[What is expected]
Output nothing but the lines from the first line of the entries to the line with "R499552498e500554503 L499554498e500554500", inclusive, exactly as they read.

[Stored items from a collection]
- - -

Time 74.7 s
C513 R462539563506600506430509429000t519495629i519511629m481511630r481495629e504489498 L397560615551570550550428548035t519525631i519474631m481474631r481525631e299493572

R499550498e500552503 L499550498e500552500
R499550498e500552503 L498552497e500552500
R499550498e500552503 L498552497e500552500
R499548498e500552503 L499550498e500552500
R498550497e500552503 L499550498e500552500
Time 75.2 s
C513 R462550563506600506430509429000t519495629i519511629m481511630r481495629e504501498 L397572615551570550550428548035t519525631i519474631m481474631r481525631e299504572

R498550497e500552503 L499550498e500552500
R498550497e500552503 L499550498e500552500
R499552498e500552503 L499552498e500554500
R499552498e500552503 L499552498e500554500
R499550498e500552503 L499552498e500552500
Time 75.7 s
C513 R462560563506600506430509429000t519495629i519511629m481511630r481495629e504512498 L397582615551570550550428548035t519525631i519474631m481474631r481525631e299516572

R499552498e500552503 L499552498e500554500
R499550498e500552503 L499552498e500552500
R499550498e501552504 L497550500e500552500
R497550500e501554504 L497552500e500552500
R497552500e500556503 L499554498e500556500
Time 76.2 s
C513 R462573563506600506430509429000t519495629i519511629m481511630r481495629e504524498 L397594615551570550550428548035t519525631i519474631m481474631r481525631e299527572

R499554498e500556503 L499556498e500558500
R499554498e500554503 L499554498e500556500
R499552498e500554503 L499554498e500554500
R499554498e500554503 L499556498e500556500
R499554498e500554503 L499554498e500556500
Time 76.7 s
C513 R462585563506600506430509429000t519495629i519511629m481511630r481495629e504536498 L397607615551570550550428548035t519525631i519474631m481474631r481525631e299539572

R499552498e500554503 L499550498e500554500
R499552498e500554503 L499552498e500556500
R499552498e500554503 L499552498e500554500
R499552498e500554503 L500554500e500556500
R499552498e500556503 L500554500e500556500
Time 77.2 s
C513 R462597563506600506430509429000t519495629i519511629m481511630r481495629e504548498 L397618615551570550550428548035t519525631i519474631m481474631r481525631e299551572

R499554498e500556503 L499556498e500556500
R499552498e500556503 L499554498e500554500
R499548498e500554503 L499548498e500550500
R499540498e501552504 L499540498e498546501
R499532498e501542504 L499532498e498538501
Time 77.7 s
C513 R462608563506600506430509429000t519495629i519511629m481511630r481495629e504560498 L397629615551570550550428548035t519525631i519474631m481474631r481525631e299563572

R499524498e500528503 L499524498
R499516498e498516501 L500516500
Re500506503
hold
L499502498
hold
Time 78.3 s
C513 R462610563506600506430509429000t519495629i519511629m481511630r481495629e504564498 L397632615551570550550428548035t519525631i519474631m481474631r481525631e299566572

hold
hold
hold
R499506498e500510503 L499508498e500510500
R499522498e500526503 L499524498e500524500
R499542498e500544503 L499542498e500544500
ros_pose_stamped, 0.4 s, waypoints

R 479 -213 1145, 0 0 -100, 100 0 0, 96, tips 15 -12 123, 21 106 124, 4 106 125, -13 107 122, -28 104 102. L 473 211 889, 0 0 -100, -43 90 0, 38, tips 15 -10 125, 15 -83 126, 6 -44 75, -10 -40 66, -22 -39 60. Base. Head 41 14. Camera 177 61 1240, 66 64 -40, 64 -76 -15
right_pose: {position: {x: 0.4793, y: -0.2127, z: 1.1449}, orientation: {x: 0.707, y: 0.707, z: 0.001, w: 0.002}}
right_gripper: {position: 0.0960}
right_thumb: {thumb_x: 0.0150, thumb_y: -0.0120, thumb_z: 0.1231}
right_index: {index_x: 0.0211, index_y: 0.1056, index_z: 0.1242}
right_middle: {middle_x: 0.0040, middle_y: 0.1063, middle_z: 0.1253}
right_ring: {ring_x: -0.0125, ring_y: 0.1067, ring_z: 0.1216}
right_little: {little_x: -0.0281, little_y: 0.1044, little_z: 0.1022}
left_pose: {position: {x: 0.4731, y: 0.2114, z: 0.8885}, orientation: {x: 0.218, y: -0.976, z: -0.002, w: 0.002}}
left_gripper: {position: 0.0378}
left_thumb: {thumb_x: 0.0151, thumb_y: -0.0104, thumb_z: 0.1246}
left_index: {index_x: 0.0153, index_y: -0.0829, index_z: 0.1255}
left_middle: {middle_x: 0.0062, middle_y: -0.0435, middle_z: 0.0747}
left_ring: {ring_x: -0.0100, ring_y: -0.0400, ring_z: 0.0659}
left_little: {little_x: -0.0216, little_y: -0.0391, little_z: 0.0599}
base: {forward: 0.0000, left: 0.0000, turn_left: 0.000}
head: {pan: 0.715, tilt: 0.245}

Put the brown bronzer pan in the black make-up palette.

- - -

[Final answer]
Time 74.7 s
C513 R462539563506600506430509429000t519495629i519511629m481511630r481495629e504489498 L397560615551570550550428548035t519525631i519474631m481474631r481525631e299493572

R499550498e500552503 L499550498e500552500
R499550498e500552503 L498552497e500552500
R499550498e500552503 L498552497e500552500
R499548498e500552503 L499550498e500552500
R498550497e500552503 L499550498e500552500
Time 75.2 s
C513 R462550563506600506430509429000t519495629i519511629m481511630r481495629e504501498 L397572615551570550550428548035t519525631i519474631m481474631r481525631e299504572

R498550497e500552503 L499550498e500552500
R498550497e500552503 L499550498e500552500
R499552498e500552503 L499552498e500554500
R499552498e500552503 L499552498e500554500
R499550498e500552503 L499552498e500552500
Time 75.7 s
C513 R462560563506600506430509429000t519495629i519511629m481511630r481495629e504512498 L397582615551570550550428548035t519525631i519474631m481474631r481525631e299516572

R499552498e500552503 L499552498e500554500
R499550498e500552503 L499552498e500552500
R499550498e501552504 L497550500e500552500
R497550500e501554504 L497552500e500552500
R497552500e500556503 L499554498e500556500
Time 76.2 s
C513 R462573563506600506430509429000t519495629i519511629m481511630r481495629e504524498 L397594615551570550550428548035t519525631i519474631m481474631r481525631e299527572

R499554498e500556503 L499556498e500558500
R499554498e500554503 L499554498e500556500
R499552498e500554503 L499554498e500554500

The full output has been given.